According to an eleventh aspect of the invention, the cover member
is formed of a circuit board.
According to a twelfth aspect of the invention, the recess is
formed by forming the tensing portion of the circuit board into an
area having an electrode pattern layer on its surface and by
forming the protecting portion into an area having no electrode
pattern layer on its surface, so that the portion, as corresponding
to the recess, of the diaphragm can vibrate.
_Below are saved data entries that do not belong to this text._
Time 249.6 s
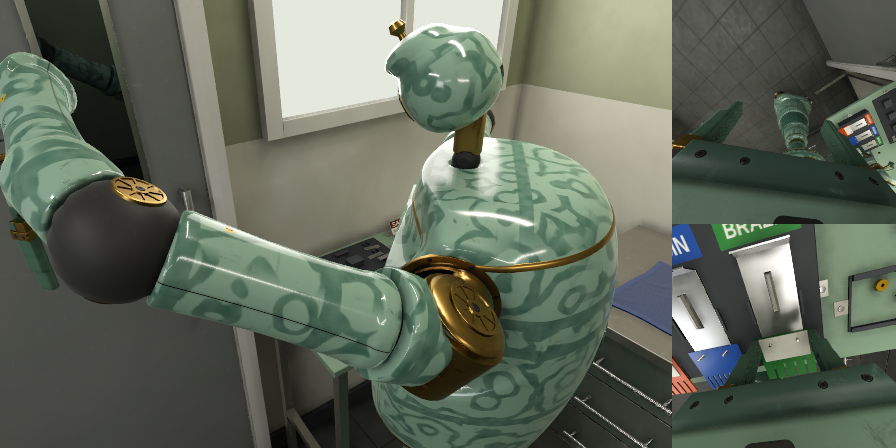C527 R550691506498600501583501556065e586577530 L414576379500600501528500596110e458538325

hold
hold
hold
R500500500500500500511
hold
According to this invention, the circuit board forming member, the
case forming member, the spacer forming member, the diaphragm sheet
and the diaphragm plate forming member are laminated, and the
laminate having a plurality of condenser microphone constituting
bodies is formed by arranging the back plates and the contact
springs in the air chambers formed by the individual forming
members. This laminate is cut to separate the individual condenser
microphone constituting bodies so that the individual condenser
microphone constituting bodies are adopted as the condenser
microphones. Therefore, the productivity is improved better than
conventional manufacturing method, in which the condenser
microphones are manufactured one by one. In the air chamber of each
condenser microphone constituting body, moreover, the back plate is
elastically biased by the contact spring so that it is held in
abutment against the spacer. As a result, the heat resulting from
the reflow soldering operation is applied to the condenser
microphone. The force, as applied due to the difference in the
thermal expansion coefficient to the condenser microphone, is not
applied to the spacer. As a result, the spacer is not deformed to
have its thickness reduced, and the distance between the back plate
and the spacer does not become less than the set value so that the
sensitivity characteristics are not degraded. Therefore, it is
possible to improve the productivity and to suppress the occurrence
of thermal troubles, which might otherwise be caused by a product
soldering operation or the like. Moreover, the back plate is
composed of the independent parts and covered with the exterior
parts of the microphone. As a result, the heat at the reflow
soldering time can not be directly transferred thereby to suppress
the attenuation of electric charges in the back plate due to the
heat at the reflow soldering time.
If, moreover, the spacer forming member has a plurality of through
holes for defining the spacers so that the laminate is cut at the
portions of the individual through holes, the cutting resistance in
the cutting operation of the laminate is reduced to facilitate the
cutting operation. As a result, the productivity of the condenser
microphone is improved far better.
If, moreover, the case forming member has a plurality of through
holes around the holes so that the laminate is cut at the portions
of the individual through holes, the cutting resistance in the
cutting operation of the laminate is reduced to facilitate the
cutting operation. As a result, the productivity of the condenser
microphone is improved far better.
If, moreover, the through holes of the spacer forming member and
the through holes of the case forming member are formed in the
laminate at mutually corresponding positions, the cutting operation
of the laminate is more easier so that the productivity is improved
far better.
If, moreover, the spacer forming member, the diaphragm sheet and
the diaphragm plate forming member are integrally laminated into a
diaphragm assembly, which is then integrated with the case forming
member, the adjustment in the tension of the diaphragm is made
easier than that of the case, in which those individual members are
laminated and integrated at a time. As a result, the manufacture of
the condenser microphone is made far easier.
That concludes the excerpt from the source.